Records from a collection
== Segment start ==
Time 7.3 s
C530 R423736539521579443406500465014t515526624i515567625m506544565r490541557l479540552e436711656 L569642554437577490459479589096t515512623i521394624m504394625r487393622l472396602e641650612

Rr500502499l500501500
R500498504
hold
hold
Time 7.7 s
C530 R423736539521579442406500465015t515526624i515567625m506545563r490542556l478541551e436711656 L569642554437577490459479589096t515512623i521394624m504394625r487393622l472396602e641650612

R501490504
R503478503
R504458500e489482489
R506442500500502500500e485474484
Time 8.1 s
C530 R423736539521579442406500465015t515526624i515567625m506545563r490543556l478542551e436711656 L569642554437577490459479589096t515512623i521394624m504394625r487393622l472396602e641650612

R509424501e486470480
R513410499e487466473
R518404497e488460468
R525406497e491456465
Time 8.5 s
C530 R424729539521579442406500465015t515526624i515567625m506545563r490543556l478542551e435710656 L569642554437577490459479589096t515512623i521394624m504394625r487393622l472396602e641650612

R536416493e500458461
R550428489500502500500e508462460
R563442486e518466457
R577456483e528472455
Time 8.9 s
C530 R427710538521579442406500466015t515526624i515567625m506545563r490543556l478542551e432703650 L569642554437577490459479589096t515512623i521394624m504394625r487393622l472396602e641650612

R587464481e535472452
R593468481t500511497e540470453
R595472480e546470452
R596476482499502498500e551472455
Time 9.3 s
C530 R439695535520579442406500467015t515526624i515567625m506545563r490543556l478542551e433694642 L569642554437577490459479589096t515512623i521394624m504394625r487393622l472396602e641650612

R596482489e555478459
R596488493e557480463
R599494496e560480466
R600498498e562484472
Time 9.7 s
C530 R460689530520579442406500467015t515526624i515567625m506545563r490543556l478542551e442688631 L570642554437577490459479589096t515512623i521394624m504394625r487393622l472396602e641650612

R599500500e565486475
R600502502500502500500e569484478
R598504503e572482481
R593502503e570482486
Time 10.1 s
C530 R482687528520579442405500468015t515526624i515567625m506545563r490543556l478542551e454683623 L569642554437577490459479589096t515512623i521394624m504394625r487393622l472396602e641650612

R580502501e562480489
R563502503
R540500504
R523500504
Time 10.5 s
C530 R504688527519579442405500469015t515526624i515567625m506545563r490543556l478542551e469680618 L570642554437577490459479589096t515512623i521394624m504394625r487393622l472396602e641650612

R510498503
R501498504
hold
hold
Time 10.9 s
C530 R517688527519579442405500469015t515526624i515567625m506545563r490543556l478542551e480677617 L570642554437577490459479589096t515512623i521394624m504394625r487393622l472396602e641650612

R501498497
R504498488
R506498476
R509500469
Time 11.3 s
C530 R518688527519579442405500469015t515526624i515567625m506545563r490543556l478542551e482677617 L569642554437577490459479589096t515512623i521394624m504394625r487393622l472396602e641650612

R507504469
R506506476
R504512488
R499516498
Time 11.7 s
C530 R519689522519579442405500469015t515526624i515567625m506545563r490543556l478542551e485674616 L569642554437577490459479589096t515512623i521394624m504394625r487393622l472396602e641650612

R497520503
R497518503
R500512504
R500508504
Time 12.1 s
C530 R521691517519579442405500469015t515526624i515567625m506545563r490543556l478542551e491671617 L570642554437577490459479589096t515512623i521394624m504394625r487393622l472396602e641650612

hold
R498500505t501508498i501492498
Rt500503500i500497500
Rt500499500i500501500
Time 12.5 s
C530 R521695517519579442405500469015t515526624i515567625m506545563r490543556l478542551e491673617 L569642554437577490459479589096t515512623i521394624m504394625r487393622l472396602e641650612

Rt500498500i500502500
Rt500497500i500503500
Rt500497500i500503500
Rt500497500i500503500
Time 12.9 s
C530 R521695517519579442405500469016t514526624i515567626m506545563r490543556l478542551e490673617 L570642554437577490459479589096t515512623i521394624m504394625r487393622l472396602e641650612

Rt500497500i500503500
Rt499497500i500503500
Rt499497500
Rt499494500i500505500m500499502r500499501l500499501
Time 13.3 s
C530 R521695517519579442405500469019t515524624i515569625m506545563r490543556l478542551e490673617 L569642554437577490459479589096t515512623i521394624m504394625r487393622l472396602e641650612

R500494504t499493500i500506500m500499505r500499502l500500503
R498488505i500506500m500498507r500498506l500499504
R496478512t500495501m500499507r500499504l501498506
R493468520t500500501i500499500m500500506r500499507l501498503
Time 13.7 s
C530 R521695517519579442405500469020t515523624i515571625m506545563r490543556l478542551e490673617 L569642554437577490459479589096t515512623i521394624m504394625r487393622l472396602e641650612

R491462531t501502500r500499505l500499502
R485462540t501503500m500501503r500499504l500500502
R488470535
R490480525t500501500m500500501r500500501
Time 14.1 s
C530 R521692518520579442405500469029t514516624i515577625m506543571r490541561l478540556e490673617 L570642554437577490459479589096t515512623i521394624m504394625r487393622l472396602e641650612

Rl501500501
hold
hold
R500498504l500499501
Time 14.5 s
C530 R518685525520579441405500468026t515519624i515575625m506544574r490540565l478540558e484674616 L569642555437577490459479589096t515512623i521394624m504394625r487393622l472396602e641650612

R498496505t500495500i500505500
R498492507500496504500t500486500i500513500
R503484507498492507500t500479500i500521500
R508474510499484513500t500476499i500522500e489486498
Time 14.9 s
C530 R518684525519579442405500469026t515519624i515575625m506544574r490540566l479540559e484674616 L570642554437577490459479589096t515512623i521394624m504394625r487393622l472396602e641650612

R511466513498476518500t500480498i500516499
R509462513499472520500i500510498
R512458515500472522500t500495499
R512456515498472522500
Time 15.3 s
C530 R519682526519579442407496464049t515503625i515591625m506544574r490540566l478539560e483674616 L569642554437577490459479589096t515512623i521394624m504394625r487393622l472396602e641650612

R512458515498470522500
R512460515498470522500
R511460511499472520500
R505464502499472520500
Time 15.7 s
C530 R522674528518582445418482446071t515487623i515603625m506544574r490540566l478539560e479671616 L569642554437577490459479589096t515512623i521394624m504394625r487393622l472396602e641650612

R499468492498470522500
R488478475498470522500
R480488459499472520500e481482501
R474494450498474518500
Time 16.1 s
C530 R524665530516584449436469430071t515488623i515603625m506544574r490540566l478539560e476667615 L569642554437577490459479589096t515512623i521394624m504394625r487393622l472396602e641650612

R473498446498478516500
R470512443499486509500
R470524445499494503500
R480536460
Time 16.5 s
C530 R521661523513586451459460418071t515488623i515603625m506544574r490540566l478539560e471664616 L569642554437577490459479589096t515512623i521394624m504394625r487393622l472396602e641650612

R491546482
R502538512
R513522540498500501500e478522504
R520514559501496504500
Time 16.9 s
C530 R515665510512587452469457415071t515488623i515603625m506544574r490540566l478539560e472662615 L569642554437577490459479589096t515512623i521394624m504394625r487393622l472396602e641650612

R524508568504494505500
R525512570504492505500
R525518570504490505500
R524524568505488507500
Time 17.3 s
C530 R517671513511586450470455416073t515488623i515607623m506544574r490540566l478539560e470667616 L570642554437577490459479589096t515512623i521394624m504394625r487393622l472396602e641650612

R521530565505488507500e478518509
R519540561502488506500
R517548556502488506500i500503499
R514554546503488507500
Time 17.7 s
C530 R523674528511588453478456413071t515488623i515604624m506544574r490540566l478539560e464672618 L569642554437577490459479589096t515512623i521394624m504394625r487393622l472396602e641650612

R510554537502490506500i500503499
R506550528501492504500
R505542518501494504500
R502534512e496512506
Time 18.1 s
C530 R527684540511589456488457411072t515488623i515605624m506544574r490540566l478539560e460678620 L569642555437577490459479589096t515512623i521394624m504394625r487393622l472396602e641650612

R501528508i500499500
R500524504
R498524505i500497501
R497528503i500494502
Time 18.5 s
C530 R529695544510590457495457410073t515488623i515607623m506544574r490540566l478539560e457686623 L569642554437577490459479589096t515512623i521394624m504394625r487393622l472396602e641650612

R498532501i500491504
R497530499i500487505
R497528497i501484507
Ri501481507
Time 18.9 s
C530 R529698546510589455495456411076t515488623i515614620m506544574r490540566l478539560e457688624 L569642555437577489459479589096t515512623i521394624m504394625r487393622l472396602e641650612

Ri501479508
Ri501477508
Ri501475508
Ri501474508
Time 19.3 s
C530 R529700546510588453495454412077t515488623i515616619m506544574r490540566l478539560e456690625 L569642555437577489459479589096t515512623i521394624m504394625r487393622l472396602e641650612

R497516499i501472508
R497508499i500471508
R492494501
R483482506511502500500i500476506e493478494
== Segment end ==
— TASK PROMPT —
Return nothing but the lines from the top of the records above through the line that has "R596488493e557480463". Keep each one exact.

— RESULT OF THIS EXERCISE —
Time 7.3 s
C530 R423736539521579443406500465014t515526624i515567625m506544565r490541557l479540552e436711656 L569642554437577490459479589096t515512623i521394624m504394625r487393622l472396602e641650612

Rr500502499l500501500
R500498504
hold
hold
Time 7.7 s
C530 R423736539521579442406500465015t515526624i515567625m506545563r490542556l478541551e436711656 L569642554437577490459479589096t515512623i521394624m504394625r487393622l472396602e641650612

R501490504
R503478503
R504458500e489482489
R506442500500502500500e485474484
Time 8.1 s
C530 R423736539521579442406500465015t515526624i515567625m506545563r490543556l478542551e436711656 L569642554437577490459479589096t515512623i521394624m504394625r487393622l472396602e641650612

R509424501e486470480
R513410499e487466473
R518404497e488460468
R525406497e491456465
Time 8.5 s
C530 R424729539521579442406500465015t515526624i515567625m506545563r490543556l478542551e435710656 L569642554437577490459479589096t515512623i521394624m504394625r487393622l472396602e641650612

R536416493e500458461
R550428489500502500500e508462460
R563442486e518466457
R577456483e528472455
Time 8.9 s
C530 R427710538521579442406500466015t515526624i515567625m506545563r490543556l478542551e432703650 L569642554437577490459479589096t515512623i521394624m504394625r487393622l472396602e641650612

R587464481e535472452
R593468481t500511497e540470453
R595472480e546470452
R596476482499502498500e551472455
Time 9.3 s
C530 R439695535520579442406500467015t515526624i515567625m506545563r490543556l478542551e433694642 L569642554437577490459479589096t515512623i521394624m504394625r487393622l472396602e641650612

R596482489e555478459
R596488493e557480463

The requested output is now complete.